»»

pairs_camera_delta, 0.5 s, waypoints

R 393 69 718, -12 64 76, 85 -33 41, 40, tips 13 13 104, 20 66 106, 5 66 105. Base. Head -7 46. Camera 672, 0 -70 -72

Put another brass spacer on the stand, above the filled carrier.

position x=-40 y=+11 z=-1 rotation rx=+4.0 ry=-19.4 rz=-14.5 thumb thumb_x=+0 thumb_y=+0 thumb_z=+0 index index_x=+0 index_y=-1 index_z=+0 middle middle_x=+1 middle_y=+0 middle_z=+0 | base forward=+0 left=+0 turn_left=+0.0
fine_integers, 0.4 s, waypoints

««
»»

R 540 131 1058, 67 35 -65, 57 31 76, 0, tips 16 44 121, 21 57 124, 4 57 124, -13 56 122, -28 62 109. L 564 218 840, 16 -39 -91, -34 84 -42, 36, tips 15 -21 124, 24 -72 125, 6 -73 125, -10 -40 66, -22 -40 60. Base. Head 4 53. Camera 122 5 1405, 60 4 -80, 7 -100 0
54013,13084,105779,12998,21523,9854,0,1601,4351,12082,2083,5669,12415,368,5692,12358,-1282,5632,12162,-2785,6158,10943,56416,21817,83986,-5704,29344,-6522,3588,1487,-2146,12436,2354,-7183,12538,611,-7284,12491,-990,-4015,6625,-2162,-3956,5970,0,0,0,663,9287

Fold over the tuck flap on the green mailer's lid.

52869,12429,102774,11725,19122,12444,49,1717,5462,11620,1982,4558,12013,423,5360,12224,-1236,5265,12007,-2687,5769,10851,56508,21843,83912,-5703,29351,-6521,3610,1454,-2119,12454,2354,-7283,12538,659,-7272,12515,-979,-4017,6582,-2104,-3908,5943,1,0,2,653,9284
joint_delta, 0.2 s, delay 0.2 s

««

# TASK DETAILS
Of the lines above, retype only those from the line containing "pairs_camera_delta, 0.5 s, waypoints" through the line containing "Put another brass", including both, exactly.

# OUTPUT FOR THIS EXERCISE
pairs_camera_delta, 0.5 s, waypoints

R 393 69 718, -12 64 76, 85 -33 41, 40, tips 13 13 104, 20 66 106, 5 66 105. Base. Head -7 46. Camera 672, 0 -70 -72

Put another brass spacer on the stand, above the filled carrier.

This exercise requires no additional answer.